This year has seen consolidation and engineering around improving the basic storage and data processing engines of NoSQL and Hadoop. That will doubtless continue, as we see the unruly menagerie of the Hadoop universe increasingly packaged into distributions, appliances and on-demand cloud services. Hopefully it won’t be long before that’s dull, yet necessary, infrastructure.
Looking up the stack, there’s already a line up of cool tools for data scientists and not to be left out, the Hadoop connectors for established analytical tools such as R and Tableau. Yet the idea is to go into next year making big data more powerful: frankly by to decreasing the cost of generating experiments.
Here are two ways in which big data can be made more powerful.
Hadoop’s batch-oriented processing is sufficient for many use cases, especially where the frequency of data reporting doesn’t need to be up-to-the-minute. However, batch processing isn’t always adequate, particularly when serving online needs such as mobile and web clients, or markets with real-time changing conditions such as finance and advertising.
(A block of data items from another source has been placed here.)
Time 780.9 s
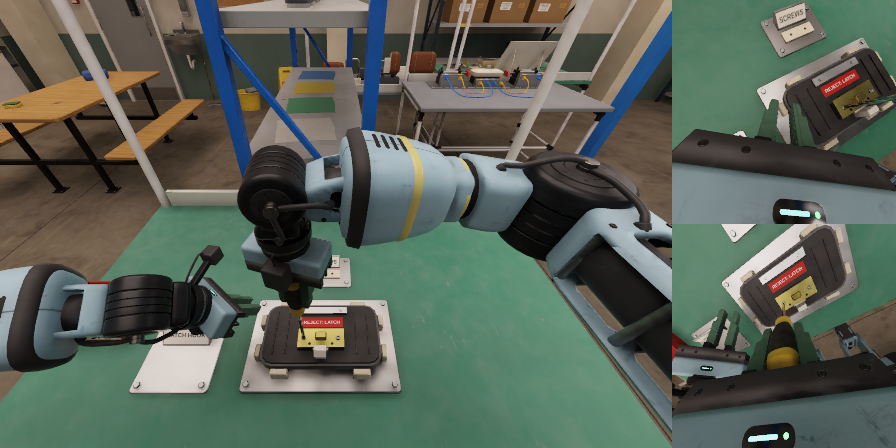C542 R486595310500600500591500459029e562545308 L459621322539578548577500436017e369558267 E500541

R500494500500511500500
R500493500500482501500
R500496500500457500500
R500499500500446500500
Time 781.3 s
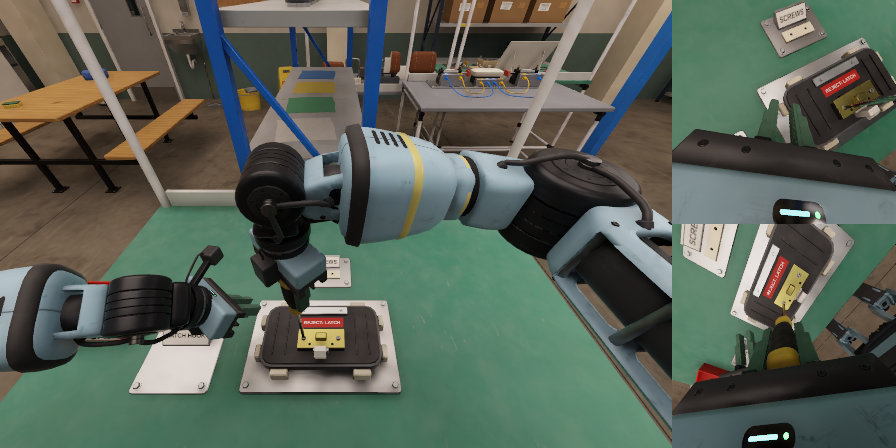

Over the next few years we’ll see the adoption of scalable frameworks and platforms for handling streaming, or near real-time, analysis and processing. In the same way that Hadoop has been borne out of large-scale web applications, these platforms will be driven by the needs of large-scale location-aware mobile, social and sensor use.
For some applications, there just isn’t enough storage in the world to store every piece of data your business might receive: at some point you need to make a decision to throw things away. Having streaming computation abilities enables you to analyze data or make decisions about discarding it without having to go through the store-compute loop of map/reduce.
Emerging contenders in the real-time framework category include Storm, from Twitter, and S4, from Yahoo.
Rise of data marketplaces
Your own data can become that much more potent when mixed with other datasets. For instance, add in weather conditions to your customer data, and discover if there are weather related patterns to your customers’ purchasing patterns. Acquiring these datasets can be a pain, especially if you want to do it outside of the IT department, and with some exactness. The value of data marketplaces is in providing a directory to this data, as well as streamlined, standardized methods of delivering it. Microsoft’s direction of integrating its Azure marketplace right into analytical tools foreshadows the coming convenience of access to data.
Development of data science workflows and tools
As Data Scientist and their teams become a recognized part of companies, we’ll see a more regularized expectation of their roles and processes. One of the driving attributes of a successful data science team is its level of integration into a company’s business operations, as opposed to being a sidecar analysis team.
Software developers already have a wealth of infrastructure that is both logistical and social, including wikis and source control, along with tools that expose their process and requirements to business owners. Integrated data science teams will need their own versions of these tools to collaborate effectively. One example of this is EMC Greenplum’s Chorus, which provides a social software platform for data science. In turn, use of these tools will support the emergence of data science process within organizations.
Data science teams will start to evolve repeatable processes, hopefully agile ones. They could do worse than to look at the ground-breaking work newspaper data teams are doing at news organizations such as The Guardian and New York Times: given short timescales these teams take data from raw form to a finished product, working hand-in-hand with the journalist.
Increased understanding of and demand for visualization
Visualization fulfills two purposes in a data workflow: explanation and exploration. While business people might think of a visualization as the end result, data scientists also use visualization as a way of looking for questions to ask and discovering new features of a dataset.
If becoming a data-driven organization is about fostering a better feel for data among all employees, visualization plays a vital role in delivering data manipulation abilities to those without direct programming or statistical skills.